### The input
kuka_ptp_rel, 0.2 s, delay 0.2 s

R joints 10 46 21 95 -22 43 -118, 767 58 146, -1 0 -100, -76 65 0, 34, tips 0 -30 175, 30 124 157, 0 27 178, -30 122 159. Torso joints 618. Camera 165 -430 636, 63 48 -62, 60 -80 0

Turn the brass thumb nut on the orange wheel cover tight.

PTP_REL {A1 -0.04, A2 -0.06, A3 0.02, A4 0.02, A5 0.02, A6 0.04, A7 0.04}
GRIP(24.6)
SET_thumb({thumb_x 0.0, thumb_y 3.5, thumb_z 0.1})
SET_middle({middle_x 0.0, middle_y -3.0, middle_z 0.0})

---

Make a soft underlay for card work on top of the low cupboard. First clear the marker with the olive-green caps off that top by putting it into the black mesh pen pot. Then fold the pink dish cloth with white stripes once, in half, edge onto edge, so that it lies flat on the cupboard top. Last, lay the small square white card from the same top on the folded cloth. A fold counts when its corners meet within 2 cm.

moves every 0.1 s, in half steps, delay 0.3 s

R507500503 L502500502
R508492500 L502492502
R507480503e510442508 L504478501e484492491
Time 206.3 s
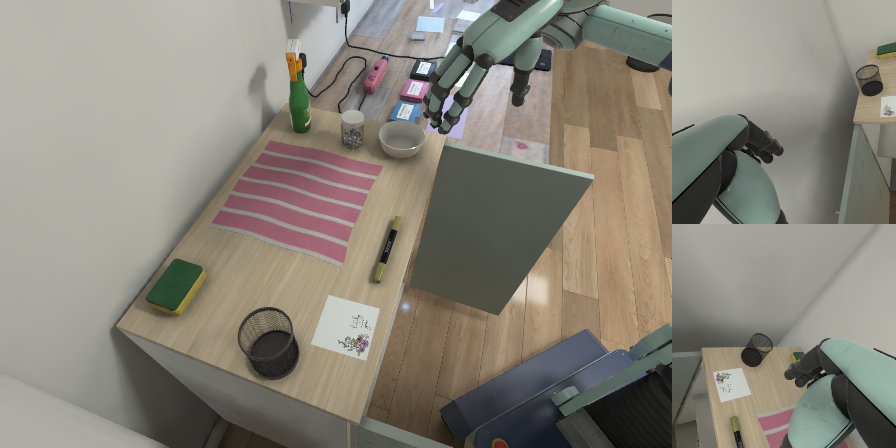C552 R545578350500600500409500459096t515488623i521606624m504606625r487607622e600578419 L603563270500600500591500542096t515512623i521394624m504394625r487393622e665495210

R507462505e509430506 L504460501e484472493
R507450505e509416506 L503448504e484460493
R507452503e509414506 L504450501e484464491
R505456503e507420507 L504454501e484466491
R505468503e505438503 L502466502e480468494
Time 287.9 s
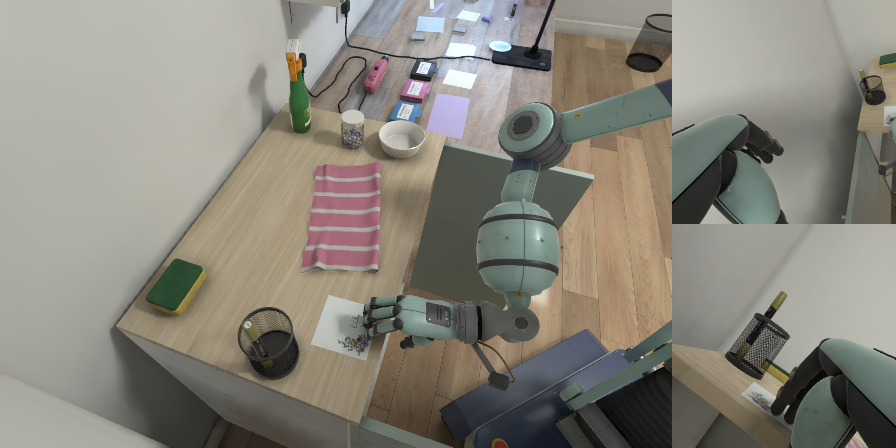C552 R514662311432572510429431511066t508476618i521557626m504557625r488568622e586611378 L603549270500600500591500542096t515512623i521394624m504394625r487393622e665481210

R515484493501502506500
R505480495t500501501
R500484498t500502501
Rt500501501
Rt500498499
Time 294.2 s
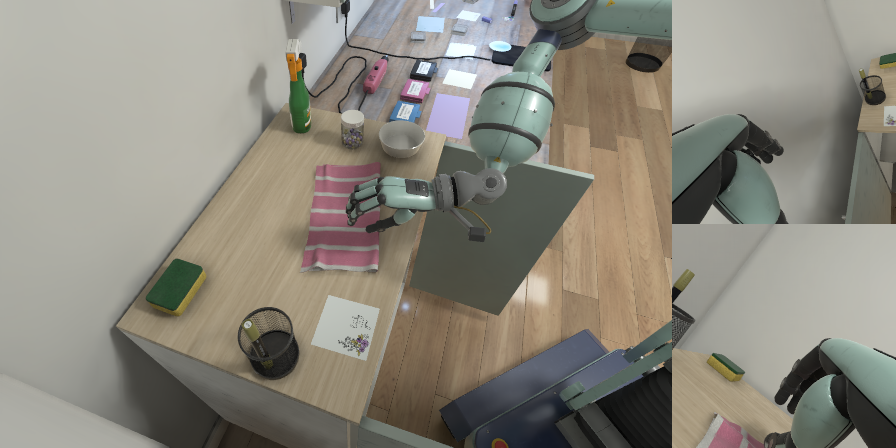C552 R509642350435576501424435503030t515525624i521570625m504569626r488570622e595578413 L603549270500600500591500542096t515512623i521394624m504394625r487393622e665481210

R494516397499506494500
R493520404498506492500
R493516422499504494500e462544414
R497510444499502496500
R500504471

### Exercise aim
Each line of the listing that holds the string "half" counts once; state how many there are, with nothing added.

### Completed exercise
2